Monday: duck report

April 15, 2019 • 2:30 pm

As usual, there’s never a dull moment at Botany Pond.  As I mentioned in my last report, there were SIX drakes at the pond yesterday. Later in the afternoon, I noticed that some violent fights had broken out among them, with up to three drakes biting each other’s necks in a furious tangle of beaks and wings.

When I went downstairs to see what was going on, I found that a new hen had invaded the pond. She wasn’t Honey, but she was quacking, and I’m sure her presence instigated the fighting. Here she is, I believe with Gregory, the dominant mallard (he had his wings full trying to drive all the other drakes out of the pond.

She’s a quacker! Here she is with her chosen mate (who is clearly two-timing Honey):

That hen wasn’t Honey, as you can tell from this photo. She’s quite plump, too.

After a while, she got in the water with Gregory, and they swam off, but were pursued by another amorous drake. As you can see below, a vicious duckfight ensued, and right on the spot where James and Billzebub battled it out for Honey’s affection last year. You can see this hen jump out of the water before the fight starts, but she eggs on the males (as did Honey last year) by quacking loudly.

The fight begins 54 seconds in:

Gregory won, and the two went off to the bank, where I fed them:

But you never know what will happen next. This morning I watched as two giant Canada geese (Branta canadensis) plopped into the pond. Sure enough, it was old 92P and 88K, the same pair who invaded the pond last year. (These geese mate for life.) They had come back again! Last year they had goslings, and then left early on while the young were still small. I didn’t want that to happen again, so I went down and had a standoff with the geese—not hurting them but confronting them. There was much honking, but they eventually flew away.  I’m afraid I haven’t seen the last of them.

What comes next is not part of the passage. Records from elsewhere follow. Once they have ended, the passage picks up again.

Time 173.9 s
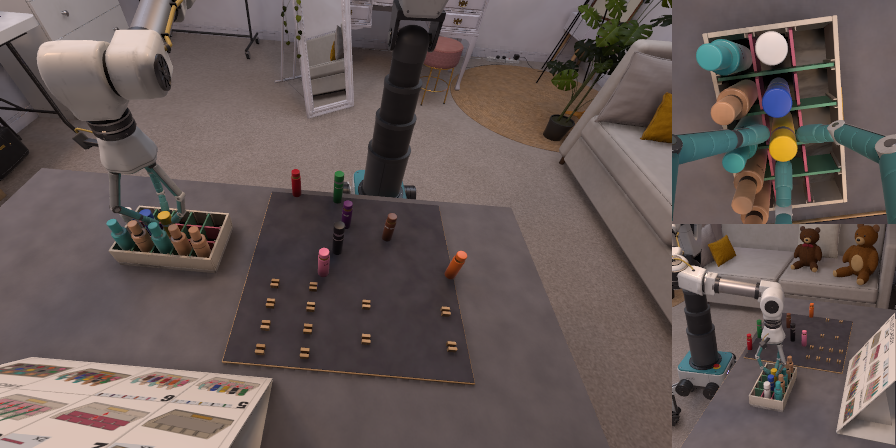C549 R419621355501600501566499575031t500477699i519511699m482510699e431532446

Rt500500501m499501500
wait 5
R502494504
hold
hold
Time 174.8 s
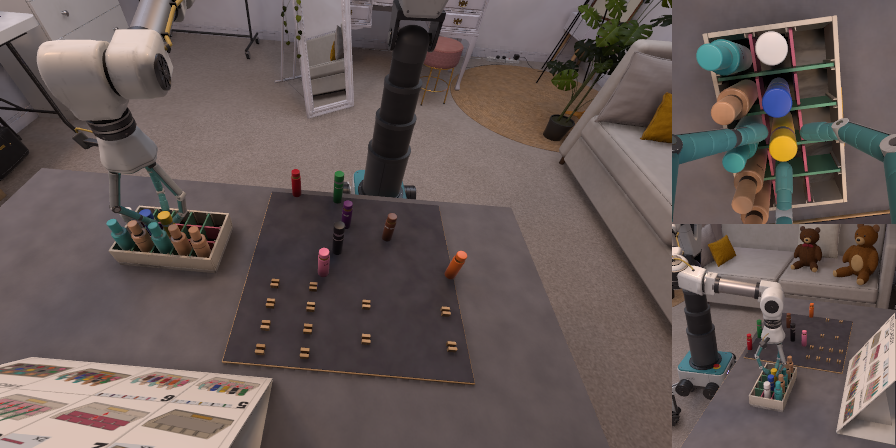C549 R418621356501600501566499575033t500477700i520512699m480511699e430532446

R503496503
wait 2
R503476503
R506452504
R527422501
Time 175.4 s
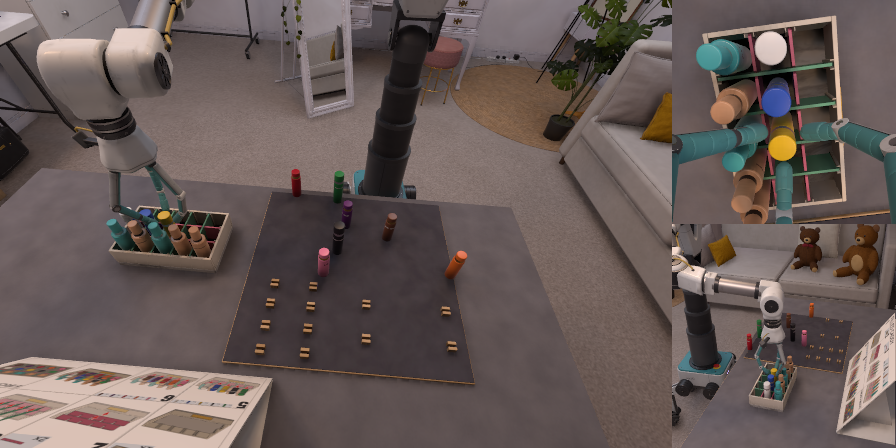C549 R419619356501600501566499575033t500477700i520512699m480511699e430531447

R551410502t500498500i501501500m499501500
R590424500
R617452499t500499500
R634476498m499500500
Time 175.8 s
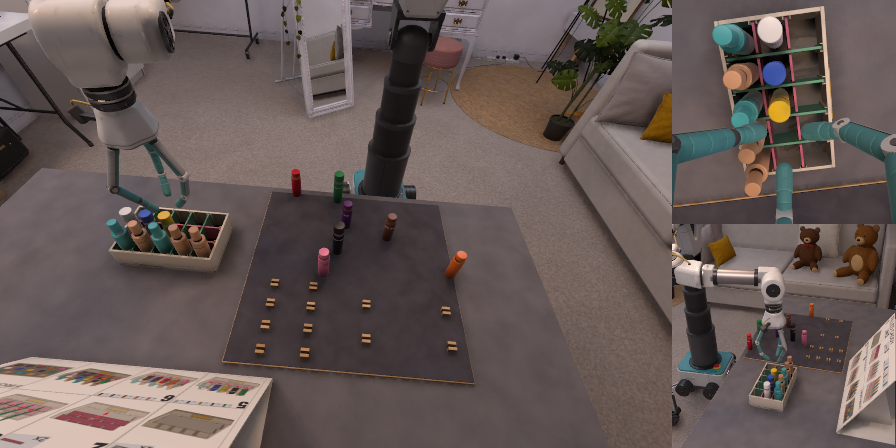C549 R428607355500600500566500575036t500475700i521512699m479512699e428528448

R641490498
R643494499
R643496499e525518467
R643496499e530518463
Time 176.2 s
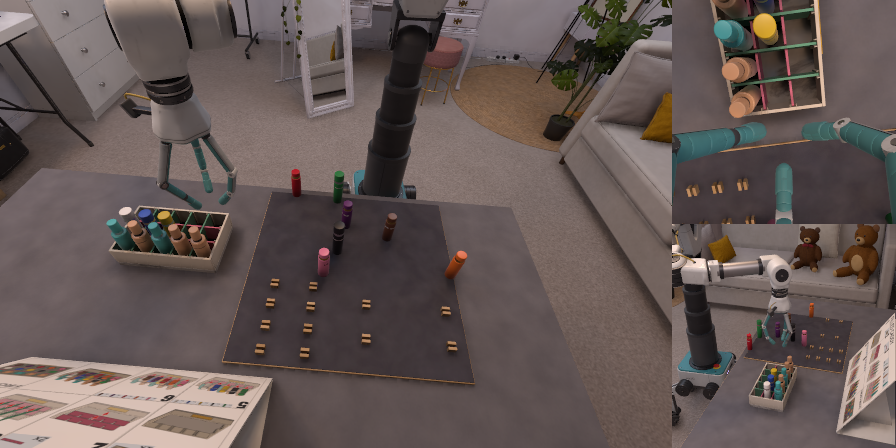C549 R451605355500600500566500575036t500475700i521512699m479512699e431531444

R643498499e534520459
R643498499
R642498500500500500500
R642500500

88K is the female, 92P her mate (I know this because I reported their band numbers last year and acquired a Goose Spotting Certificate that gave their sexes and approximate birth dates). I still don’t know about those stiff neck tags (their legs are banded as well). They seem to do fine, but it looks constricting.

Here’s a video of the pair:

15 thoughts on “Monday: duck report

  1. This is all getting pretty neat!
    Maybe we will see 92P and 88K up here-tho’ likely they will not come this far East.

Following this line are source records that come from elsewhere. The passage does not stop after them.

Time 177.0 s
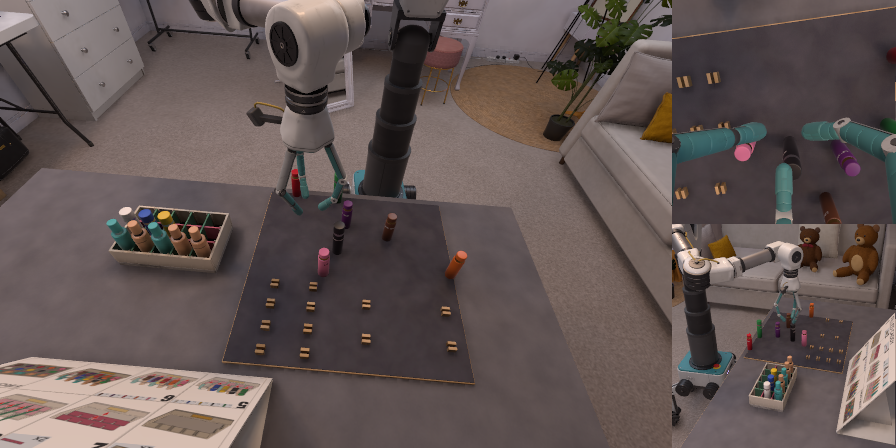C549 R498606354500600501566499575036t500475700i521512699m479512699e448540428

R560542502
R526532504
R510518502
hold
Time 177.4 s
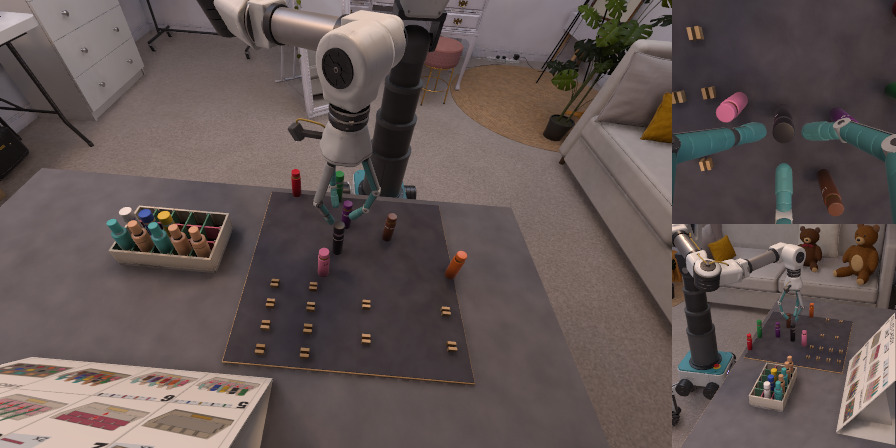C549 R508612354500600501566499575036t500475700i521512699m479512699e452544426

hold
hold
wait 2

  2. Here she is with her chosen mate (who is clearly two-timing Honey)

    Hey, it happens. That other Gregory Peck had an extramarital fling with Ingrid Bergman while the two of them were filming Hitchcock’s Spellbound, too.

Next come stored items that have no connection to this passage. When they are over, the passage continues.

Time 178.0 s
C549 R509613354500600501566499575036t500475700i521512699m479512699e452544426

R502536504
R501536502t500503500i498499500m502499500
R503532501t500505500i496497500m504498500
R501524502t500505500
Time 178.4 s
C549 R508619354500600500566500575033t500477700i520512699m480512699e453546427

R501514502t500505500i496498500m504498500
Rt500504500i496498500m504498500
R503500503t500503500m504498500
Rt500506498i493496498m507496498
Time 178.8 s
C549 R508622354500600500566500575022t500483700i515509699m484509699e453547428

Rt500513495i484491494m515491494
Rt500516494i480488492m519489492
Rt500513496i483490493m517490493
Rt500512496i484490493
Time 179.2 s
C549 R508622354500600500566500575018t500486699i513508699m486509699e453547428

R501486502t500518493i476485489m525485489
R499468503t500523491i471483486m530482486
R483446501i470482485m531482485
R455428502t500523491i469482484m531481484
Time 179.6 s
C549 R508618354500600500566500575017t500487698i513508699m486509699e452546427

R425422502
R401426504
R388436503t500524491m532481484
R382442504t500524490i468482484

  3. I’m thinking perhaps the rewards of being king and queen of this pond with its benefits is becoming known and competition for its resources is only going to get more intense.

    1. If you knew how many bands had been issued, that’s a standard statistics exercise. Hypogeometric distribution, if I recall correctly. It’s a standard technique for estimating populations sizes. Mark (for example) 100 of your population and release. Later “recapture” another sample. (“capture” can refer to imaging in a camera, if you can read the tags or otherwise identify individuals) Say it’s another batch of a hundred, and five of them are from your previous marked batch. Estimated population size is 2000.

      Ever seen one of those databases of whale-tail barnacles and the like? Capture-recapture population size estimate in action.

  4. What’s the chance all this hen and the new males are Honey’s offspring from last year? They associate Botany Pond with a reliable source of tasty food! I’d be back too.